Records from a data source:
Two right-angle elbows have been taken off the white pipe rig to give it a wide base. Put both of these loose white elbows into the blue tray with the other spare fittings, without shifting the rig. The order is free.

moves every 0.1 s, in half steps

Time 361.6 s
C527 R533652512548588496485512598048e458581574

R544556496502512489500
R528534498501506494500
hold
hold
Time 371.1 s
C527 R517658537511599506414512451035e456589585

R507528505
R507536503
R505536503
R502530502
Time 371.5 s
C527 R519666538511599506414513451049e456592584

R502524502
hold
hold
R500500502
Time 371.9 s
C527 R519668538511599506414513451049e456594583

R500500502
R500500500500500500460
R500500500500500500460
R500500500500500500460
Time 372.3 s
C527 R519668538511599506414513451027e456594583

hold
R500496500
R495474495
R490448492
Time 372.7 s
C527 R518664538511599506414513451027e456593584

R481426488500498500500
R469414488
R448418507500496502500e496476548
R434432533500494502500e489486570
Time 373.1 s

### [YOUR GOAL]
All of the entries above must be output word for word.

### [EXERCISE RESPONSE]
Two right-angle elbows have been taken off the white pipe rig to give it a wide base. Put both of these loose white elbows into the blue tray with the other spare fittings, without shifting the rig. The order is free.

moves every 0.1 s, in half steps

Time 361.6 s
C527 R533652512548588496485512598048e458581574

R544556496502512489500
R528534498501506494500
hold
hold
Time 371.1 s
C527 R517658537511599506414512451035e456589585

R507528505
R507536503
R505536503
R502530502
Time 371.5 s
C527 R519666538511599506414513451049e456592584

R502524502
hold
hold
R500500502
Time 371.9 s
C527 R519668538511599506414513451049e456594583

R500500502
R500500500500500500460
R500500500500500500460
R500500500500500500460
Time 372.3 s
C527 R519668538511599506414513451027e456594583

hold
R500496500
R495474495
R490448492
Time 372.7 s
C527 R518664538511599506414513451027e456593584

R481426488500498500500
R469414488
R448418507500496502500e496476548
R434432533500494502500e489486570
Time 373.1 s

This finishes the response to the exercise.